I hesitate in adding Sir Richard Attenborough’s Gandhi to a list of hopeful political films. Sure, it’s the story of “the little man in the loin-cloth,” as he is once called in the film, standing up against the majesty and splendor of the British Empire – and winning. But Gandhi (Ben Kingsley) comes out of the projector not some fully formed and messianic character – a great achievement, as it is clear the filmmakers idolized the man and would have liked to have elevated him fully. But Kingsley makes such a complete transformation into Gandhi that he cannot do him the injustice of deification.

Instead, the film opens with a young and upwardly mobile Gandhi, arriving at the close of the nineteenth century in South Africa. The dapper and fashionable young man is ordered out of first class for being Indian. Gandhi refuses, stating indignantly that he always travels first class. There is a seed of nonviolent idealism and equality here, but not nearly the relatable and populist image we hold of the man. Rather, the film chronicles not just the fight of one man against the Empire, but the evolution of Gandhi from a proper and fashionable young man into a penitent seeker and eventually into a regretful holy man. Indeed, the film almost ends as a tragedy with the victory of independence marred by Muslim-Hindu violence, Pakistani secession, and Gandhi broken and old, wearing a grim face. He pushes on, but feels as if he has failed, and dies with that seed of failure within him.

But this is hopeful. That such a man, in some ways lost, can grasp onto a sound moral compass and hold firm in his goals, that despite misgivings, grief and doubt he can march strong against a hegemony – this is hopeful. This firm judgment, this constant push forwards, all from a very human character, is heartbreaking, but it is hopeful as well.


The Lives of Others (2006)

What could be more oppressive, more hopeless, closer to a real dystopia, than life behind the Iron Curtain, under Statsi surveillance? Florian Henckel con Donnersmarck’s film is a search for hope in the utter bleakness of a dysfunctional and cruel bureaucratic system. It is an ode to the power of one man and the ability of human goodness to overcome power, luxury and safety in order to confront injustice.
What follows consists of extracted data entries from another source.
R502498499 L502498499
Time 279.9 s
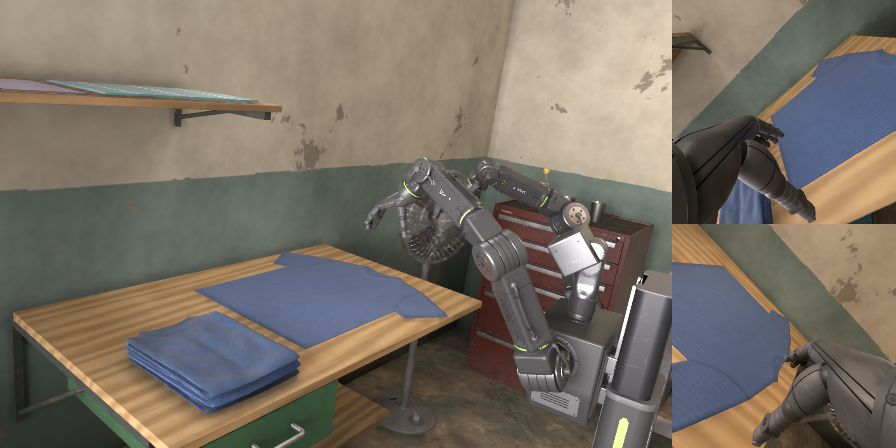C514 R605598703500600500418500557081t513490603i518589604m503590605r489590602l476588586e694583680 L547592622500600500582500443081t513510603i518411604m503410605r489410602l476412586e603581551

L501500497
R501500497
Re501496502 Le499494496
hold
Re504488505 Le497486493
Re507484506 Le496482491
The story takes place in 1984, in Eastern Germany, where protagonist Gerd Wiesler (Ulrich Muehe) is a Statsi Hauptmann, and an expert on surveillance and interrogation. Wiesler is tasked with surveillance on the house of an artist, Georg Dreyman (Sebastian Koch), suspected of pro-Western sympathies. Much to Wiesler’s surprise, his surveillance reveals that Dreyman is a devout communist and that the surveillance is only an attempt by the Minister of Culture (Thomas Thieme), who covets Dreyman’s girlfriend, Christa-Maria Sieland (Martina Gedeck), to shame and eliminate a romantic rival. His faith shaken, Wiesler arranges silently to have Dreyman uncover the affair between Christa-Maria and the Minister. Soon after, Dreyman, disillusioned as was Wiesler, starts to rebel against the blackballing of his pro-Western friends. He, audibly to Wiesler, decides to write a pro-Western article. And Wiesler, shattered and isolated by the failure of his beloved socialist state, decides to risk life and status to help protect his identity.

There’s something fantastic in the character of Wiesler. He is a nobody, an everyman of the Statsi. Other characters pass him by as just another part of a larger machine, just a cog. And he acts appropriately for a cog, even after he begins his shift towards a more sympathetic, anti-party view. Reconciling his humanism with his robotic shell presents a shattering crisis for him and the viewer alike. And to take such risk in such an unstable and doubting state, such a principled stance – this is just the hope tonic I’m looking for right now.